This step creates a single CloudFormation template packaged.yaml, for which all of the necessary application layer resources are now configured. The script deploys these resources as a nested stack to your AWS environment.

aws cloudformation create-stack \
--stack-name "${stack_name}-sdy" \
--template-body file://./sagemaker-dashboards-for-ml/packaged.yaml \
--capabilities CAPABILITY_IAM \
--parameters ParameterKey=ResourceName,ParameterValue=streamlit-dashboard-cfn-resource \
ParameterKey=SageMakerNotebookGitRepository,ParameterValue=https://github.com/aws-samples/streamlit-application-deployment-on-aws.git \
ParameterKey=CognitoAuthenticationSampleUserEmail,ParameterValue=${COGNITO_USER} --disable-rollback

Note the ParameterKey and ParameterValue, which are provided to the create-stack command at the end point to the repository with the Streamlit front end that is cloned directly into the SageMaker notebook (in this case, the Streamlit application deployment on AWS example). The second parameter is the Cognito login that you will need to get inside the dashboard once it is up and running.

The CloudFormation will take some time to stand up all the resources. Once the process has completed, you can go into the AWS console for CloudFormation and confirm that all resources are created. The console should show all stacks and nested stacks in the green:

The console should show all stacks and nested stacks in the green

At the end of the Bash script, the script takes the environment variables set for the stack resource names and writes them to two key files. The first of these is streamlit-package/dashboard/script/config.py. This file is used for configuring the front-end deployment of the dashboard once it is inside of the SageMaker notebook. For reference, the code below is what it looks like before standup.sh. Note that after the script runs, these will be updated based on how the stack environment variable names were set.

REGION = "your_region_name"
BUCKET = "your_bucket_name"
DATABASE = "your_database_name"
TABLE = "your_table_name"
INDEX_COLUMN_NAME = "date"

The second script, delete_resources.sh, contains similar values but is intended for the cleanup process of tearing down the CloudFormation stacks and deleting the S3 bucket with the data. This script also updates with the stack environment variable names populated.

Front-end deployment

Now that all the underlying infrastructure is fully constructed and the data is loaded in to Amazon Athena, we can go to the next step of deploying the Streamlit application for users to access.

In the AWS console, confirm that the notebook instance is started by navigating to the Amazon SageMaker service menu. From there, go to Notebooks and then select Notebook instances. The one created by the script should be displayed.

Lane SageMakerMenu F3

Navigate into the notebook via Jupyter and to the folder /deployment/sagemaker-dashboards-for-ml/examples/yahoo_finance.
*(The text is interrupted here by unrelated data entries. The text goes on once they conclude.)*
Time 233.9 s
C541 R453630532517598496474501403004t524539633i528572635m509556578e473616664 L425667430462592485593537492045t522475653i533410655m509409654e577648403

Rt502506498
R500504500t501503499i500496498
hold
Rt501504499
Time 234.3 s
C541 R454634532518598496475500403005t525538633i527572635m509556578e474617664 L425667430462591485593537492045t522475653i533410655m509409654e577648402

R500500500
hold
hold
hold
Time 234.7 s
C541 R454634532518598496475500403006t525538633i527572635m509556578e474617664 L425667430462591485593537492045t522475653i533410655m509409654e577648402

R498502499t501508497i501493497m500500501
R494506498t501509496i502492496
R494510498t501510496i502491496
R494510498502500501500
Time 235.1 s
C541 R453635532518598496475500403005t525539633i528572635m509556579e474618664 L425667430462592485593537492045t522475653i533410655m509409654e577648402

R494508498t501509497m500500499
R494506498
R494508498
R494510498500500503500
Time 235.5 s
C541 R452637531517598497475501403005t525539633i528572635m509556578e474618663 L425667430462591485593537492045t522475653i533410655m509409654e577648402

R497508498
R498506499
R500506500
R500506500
Next, locate the file config.py file under dashboard/script.

Lane ConfigFile F4

Update the Notebook’s config.py parameter names with the config.py names that populated in your local directory after you ran the standup.sh script. Save the changes to the config file.
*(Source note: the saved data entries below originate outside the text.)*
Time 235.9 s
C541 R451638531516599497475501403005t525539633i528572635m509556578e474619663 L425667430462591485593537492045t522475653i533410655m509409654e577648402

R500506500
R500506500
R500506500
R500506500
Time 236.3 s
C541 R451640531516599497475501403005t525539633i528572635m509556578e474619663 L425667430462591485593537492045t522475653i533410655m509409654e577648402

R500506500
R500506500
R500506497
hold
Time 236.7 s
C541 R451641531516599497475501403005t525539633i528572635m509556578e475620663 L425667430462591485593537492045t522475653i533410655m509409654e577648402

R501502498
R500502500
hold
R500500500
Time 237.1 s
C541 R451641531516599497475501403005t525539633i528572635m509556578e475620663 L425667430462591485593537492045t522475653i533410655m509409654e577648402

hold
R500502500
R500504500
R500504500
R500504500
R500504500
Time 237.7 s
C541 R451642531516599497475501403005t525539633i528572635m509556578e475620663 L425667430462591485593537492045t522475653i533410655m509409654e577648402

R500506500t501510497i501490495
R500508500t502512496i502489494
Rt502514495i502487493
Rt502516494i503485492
Once the configurations are set, navigate back to the yahoo-finance directory level and open the notebook titled yahoo_finance.ipynb.

Lane InsideSageMaker F5

Instructions on how to stand up the Streamlit application can be found inside this notebook. The notebook will walk through how to build the Streamlit Docker container locally and how to test that the dashboard is running.
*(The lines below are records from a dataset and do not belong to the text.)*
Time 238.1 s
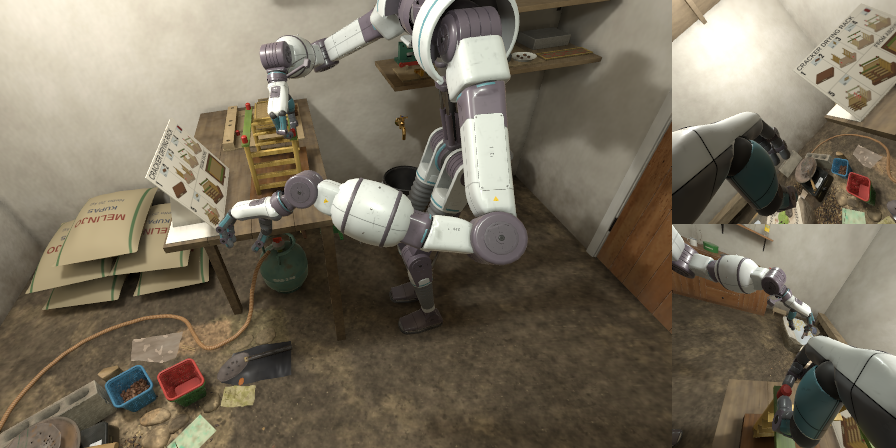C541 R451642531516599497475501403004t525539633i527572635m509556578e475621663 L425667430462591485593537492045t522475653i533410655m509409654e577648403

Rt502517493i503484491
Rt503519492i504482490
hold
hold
Next we will push the Docker container to Amazon Elastic Container Registry (Amazon ECR), where it is deployed to Amazon ECS as a service. Amazon ECS is a fully managed service for running Docker containers. You don’t need to provision or manage servers; just define the task that needs to be run and specify the resources the task needs. The AWS CloudFormation stack already created a number of Amazon ECS resources for the dashboard: most notably a cluster, a task definition, and a service.

Accomplish the image build and push by running the following commands with the passed environment variables set by you inside the SageMaker notebook.

(cd dashboard && docker build -t {image_name} --build-arg DASHBOARD_SAGEMAKER_MODEL={model_name} .) docker tag {image_name} {AWS_ACCOUNT_ID}.dkr.ecr.{AWS_REGION}.amazonaws.com/{DASHBOARD_ECR_REPOSITORY}:latest
eval $(aws ecr get-login --no-include-email)
docker push {AWS_ACCOUNT_ID}.dkr.ecr.{AWS_REGION}.amazonaws.com/{DASHBOARD_ECR_REPOSITORY}:latest

After this, all you need is an update to the prebuilt ECS service with the new ECR container:

aws ecs update-service --cluster {DASHBOARD_ECS_CLUSTER} --service {DASHBOARD_ECR_SERVICE} --desired-count 2

The Amazon ECS services is placed in front of an Application Load Balancer, which is used to distribute traffic across tasks. When a task fails, the service will de-provision the failing task and provision a replacement. The notebook will automatically print out the ALB URL to access the dashboard in this line:

if DASHBOARD_URL != DASHBOARD_ALB: warnings.warn('\n' + '\n'.join([ "Add CNAME record on your domain before continuing!", "from: {}".format(DASHBOARD_URL), "to: {}".format(DASHBOARD_ALB), "Otherwise you will see 'An error was encountered with the requested page' with Amazon Cognito." ]))
print(f"DASHBOARD_URL: https://{DASHBOARD_URL}")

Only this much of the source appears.